Medical Institute, Jorhat
- Type: Medical college
- Established: 12 October 2009
- Affiliation: Srimanta Sankaradeva University of Health Sciences
- Principal: Prof. (Dr.) Saurabh Borkotoki
- Location: Jorhat, Assam, India
- Website: https://jorhatmedicalcollege.in/jmch/

= Medical Institute Jorhat =

Medical Institute, Jorhat (MIJ), is a medical institute located in Jorhat, Assam India.

The institute trains Rural Health Practitioners (RHPs), who serve as medical professionals in the rural areas at sub-centers and at the PHC level. RHPs are trained practitioners of the allopathic system of medicine.

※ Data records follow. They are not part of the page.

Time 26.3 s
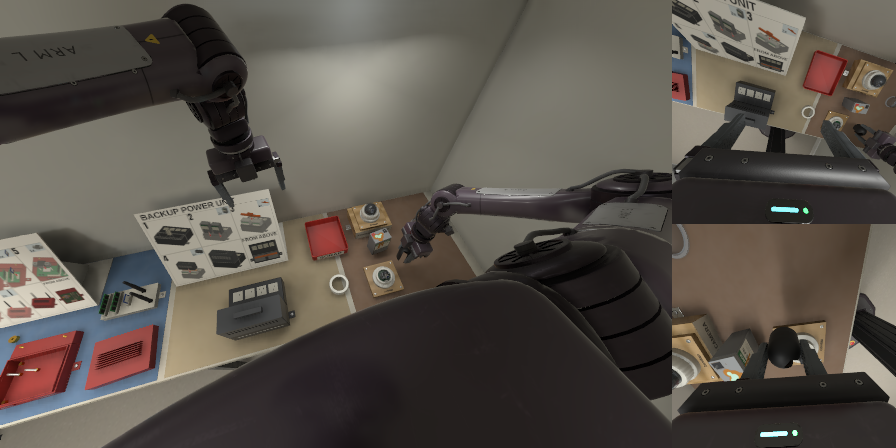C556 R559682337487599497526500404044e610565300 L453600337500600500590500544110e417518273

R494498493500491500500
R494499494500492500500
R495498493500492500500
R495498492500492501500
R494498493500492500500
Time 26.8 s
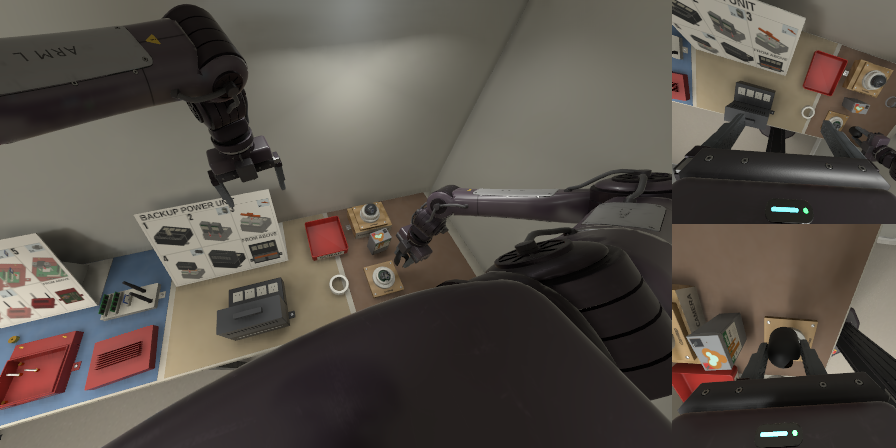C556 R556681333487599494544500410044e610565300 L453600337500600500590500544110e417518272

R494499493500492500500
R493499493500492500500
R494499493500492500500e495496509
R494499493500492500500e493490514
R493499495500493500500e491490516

The course offered by the institute is the Diploma in Medicine and Rural Health Care (DMRHC). The DMRHC is a 3 1/2-year medical course, now known as B.Sc. Community Health and Graduates of this course are designated as Community Health Officers (CHOs) and the CHOs are now practicing at sub-centers and PHCs in the various districts of Assam under National Health Mission (NHM) on a contractual basis. This course has now been replaced by a new course known as B.Sc. Family and Community Health and has been withdrawn from the institute.

== History ==
Prior to opening of MIJ, only three medical colleges existed: Assam Medical College (established on 3 November 1947), Gauhati Medical College (established on 20 September 1960), and Silchar Medical College (established on 15 August 1968). The government realized there was a shortage of doctors and it needed to be addressed. In 2005, Chief Minister Tarun Gogoi and Dr. Himanta Biswa Sarma, the Minister of Health and Family Welfare, decided to build three new medical colleges in Jorhat, Tezpur, and Barpeta.

Construction in Jorhat began on 1 June 2008. On 25 August 2008, the Prime Minister of India, Manmohan Singh, laid the foundation stone of the institute. On 12 October 2009, Tarun Gogoi inaugurated the hospital wing.